With regard to the other issue, I know the amendment was not accepted, and I think we have a chance later to discuss it on amendment No. 30. I mentioned at the outset that there are individuals - be it working as prison officers in our prisons, An Garda Síochána, across the Defence Forces and others - who are coming to the stage where they will be forced to retire and they do not want to. They want to continue to work and to contribute in the job they are doing. They feel they have a lot more to give and that they can do that but, at the moment, they are prohibited from working beyond the age of 60. These changes will not force any individual in those organisations to work beyond 60. It would be voluntary. If we were to change the mandatory retirement age, that would have to be done with the support of these Houses and would have to be passed. I am stating very clearly that this is not forcing any individual to work past the age of 60. The reason that 62 was chosen acknowledges that these roles can be challenging. Whether it is working in the Prison Service or as a member of An Garda Síochána, it acknowledges that these are challenging roles. There is a lot of shift work and night work that takes it toll on individuals. People are living longer and healthier lives as well, and we want to take that into consideration.
The reference to the accelerated pension - I know this has come up quite a lot in conversations - does not remove that right. If persons voluntarily decide to work beyond the age of 60 to 62, they will not continue to have that accelerated pension but it does not preclude that from applying to the years before that.
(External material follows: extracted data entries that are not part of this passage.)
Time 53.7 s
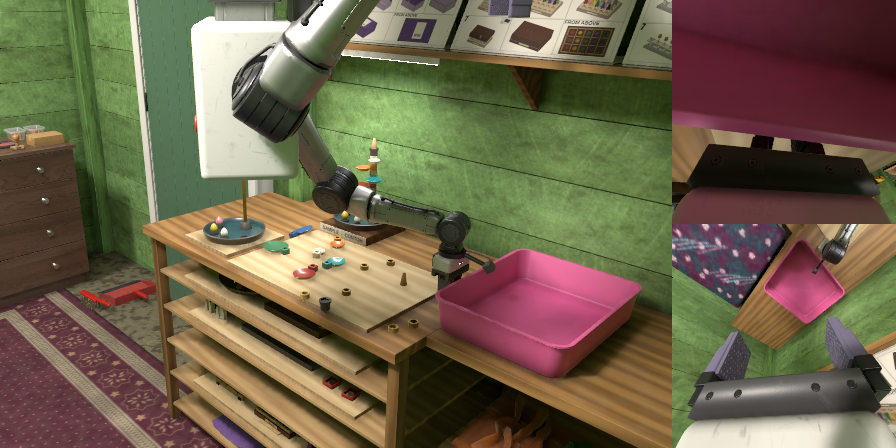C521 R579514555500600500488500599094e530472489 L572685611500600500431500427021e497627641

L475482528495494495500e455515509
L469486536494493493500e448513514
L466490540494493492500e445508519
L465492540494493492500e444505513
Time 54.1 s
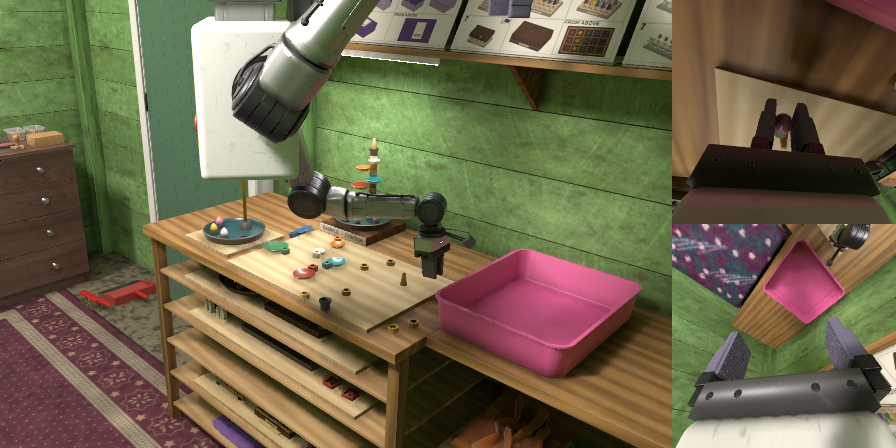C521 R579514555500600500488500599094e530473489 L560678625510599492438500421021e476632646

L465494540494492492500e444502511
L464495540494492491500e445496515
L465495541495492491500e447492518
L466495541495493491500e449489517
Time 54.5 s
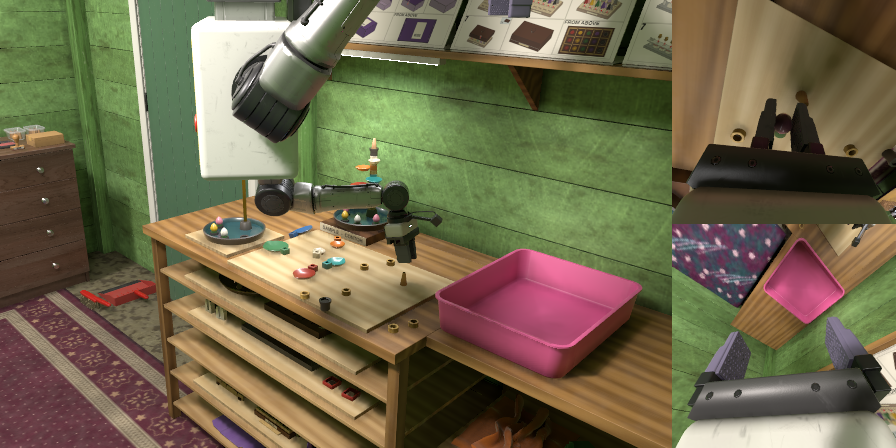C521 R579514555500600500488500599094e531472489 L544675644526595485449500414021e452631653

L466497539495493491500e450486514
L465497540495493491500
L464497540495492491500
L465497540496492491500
If individuals start working at the age of 20, they still have their 20 years plus the final ten accelerated. That does not change. This is to stress that all of this voluntary. Nobody is forced to retire at 60; nobody is forced to retire at 62, or before it. It is optional for the individuals involved here but the reason I am bringing forward these proposals is that I know there are people who want to work longer and have the ability to work longer but they cannot now because of the law, which precludes it.